My Ground Truth

Psychologist | Military-Grade Mindfulness Trainer & Coach | Carsten J. Grimm

Understanding & Maintaining Your Mental Health & Wellbeing: Part II

In part one of this series on Understanding & Maintaining Your Mental Health I outlined one way to think about our mental health and wellbeing - the continuum model. This helps us understand how our wellbeing isn’t permanently fixed, in fact it can vary greatly depending on what’s going on in our lives. In this second part we’re going to look at a way of thinking about keeping ourselves “topped up” via the bucket model of stress and resilience.

Part 2: The Bucket Model of Stress and Resilience

The best way to ensure we recover well and stay in the green zone is to have lots of healthy wellbeing habits. Why habits? Because when we have good routines and habits we just don’t need to expend a whole lot of willpower to get the helpful behaviours done. We just do them, because they’re habits. I have written about the importance of habits on my blog and you can check that out for more info, tips and links.

The bucket model suggests that we all have a personal portfolio of habits that top up our resilience tanks. We all have a container of resources that are continually being drained away by - you guessed it - stress. Normal everyday life! Day to day grind, working with difficult people (you know who they are), eating poor quality food, maybe not sleeping that well. And all these sources of stress are holes in our buckets. So we can either plug the holes, or pour more of the good stuff in the top. One thing to note with this model is that we will never be able to plug all the holes. Never. That’s just the deal, if we’re alive, we’re experiencing demands on our resources and stress.
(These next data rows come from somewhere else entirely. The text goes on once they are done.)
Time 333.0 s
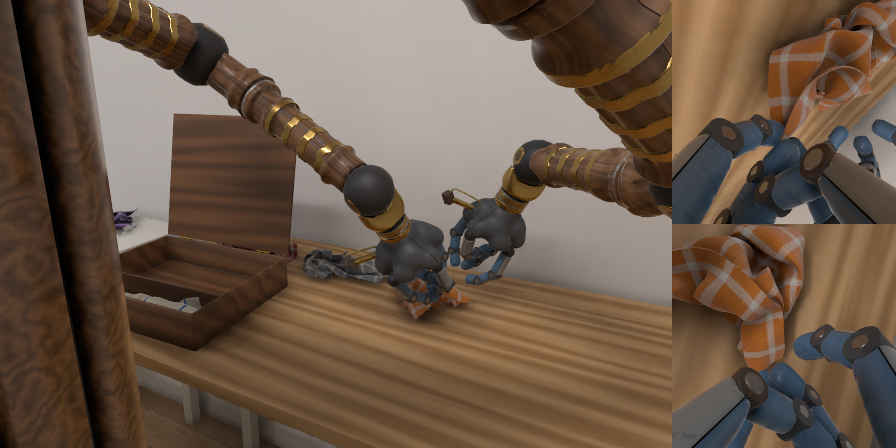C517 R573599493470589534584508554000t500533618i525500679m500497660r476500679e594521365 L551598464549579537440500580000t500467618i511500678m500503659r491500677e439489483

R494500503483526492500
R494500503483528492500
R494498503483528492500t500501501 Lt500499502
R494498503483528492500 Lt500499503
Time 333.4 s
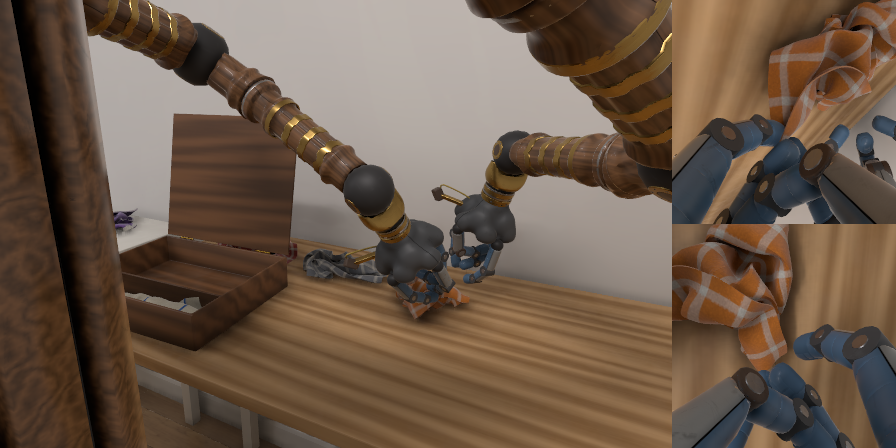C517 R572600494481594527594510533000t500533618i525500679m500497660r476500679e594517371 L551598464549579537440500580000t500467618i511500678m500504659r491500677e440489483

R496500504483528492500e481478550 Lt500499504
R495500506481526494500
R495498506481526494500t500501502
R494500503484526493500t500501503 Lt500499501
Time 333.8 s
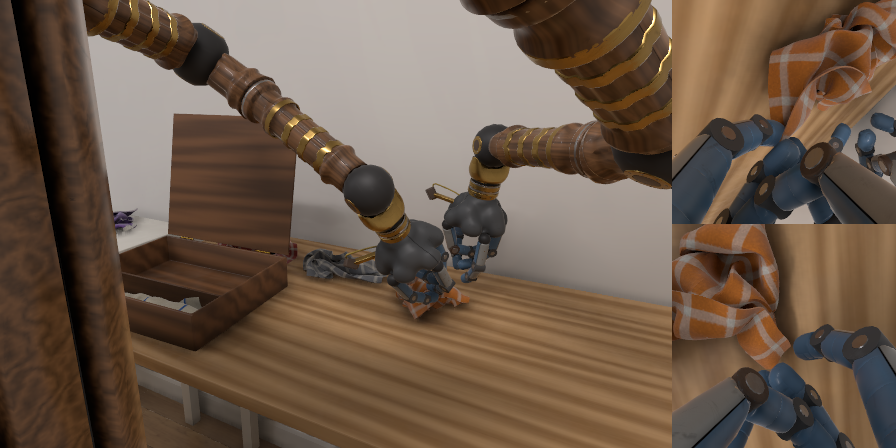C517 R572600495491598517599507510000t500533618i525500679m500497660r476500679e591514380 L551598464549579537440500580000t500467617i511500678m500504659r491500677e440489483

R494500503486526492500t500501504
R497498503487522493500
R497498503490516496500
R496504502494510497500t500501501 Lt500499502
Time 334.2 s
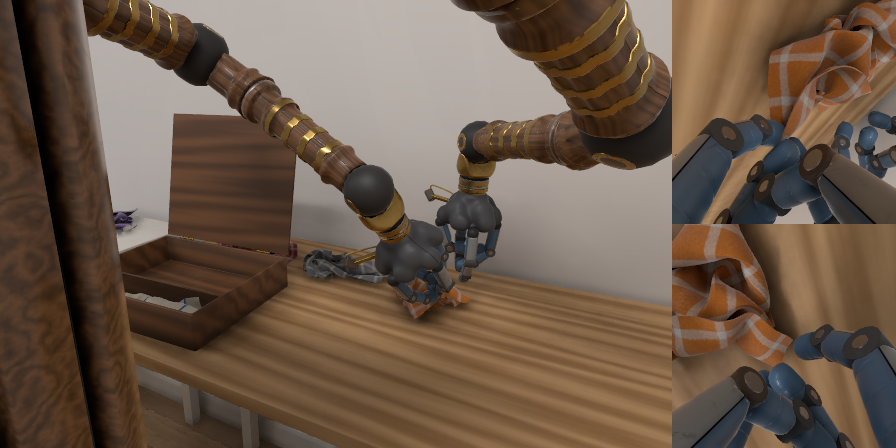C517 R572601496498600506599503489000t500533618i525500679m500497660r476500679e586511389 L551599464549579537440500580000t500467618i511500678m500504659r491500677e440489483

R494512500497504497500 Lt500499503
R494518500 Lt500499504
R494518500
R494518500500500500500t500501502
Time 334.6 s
So we all need enough wellbeing habits to ensure we can recover sufficiently and stay in the green zone:

The bucket model of stress and resilience  

The bucket model of stress and resilience  

We all have physical resources, mental resources, social resources, and spiritual resources. Let’s take a quick look at each area.

Physical resources. This is the most obvious area, getting the basics right. Eating well, sleeping well, and getting enough exercise. If this isn’t going right it can often feel like our mental health is going off the rails, when actually a feed of greens, a workout and a good night’s sleep might be half of the battle won right there. 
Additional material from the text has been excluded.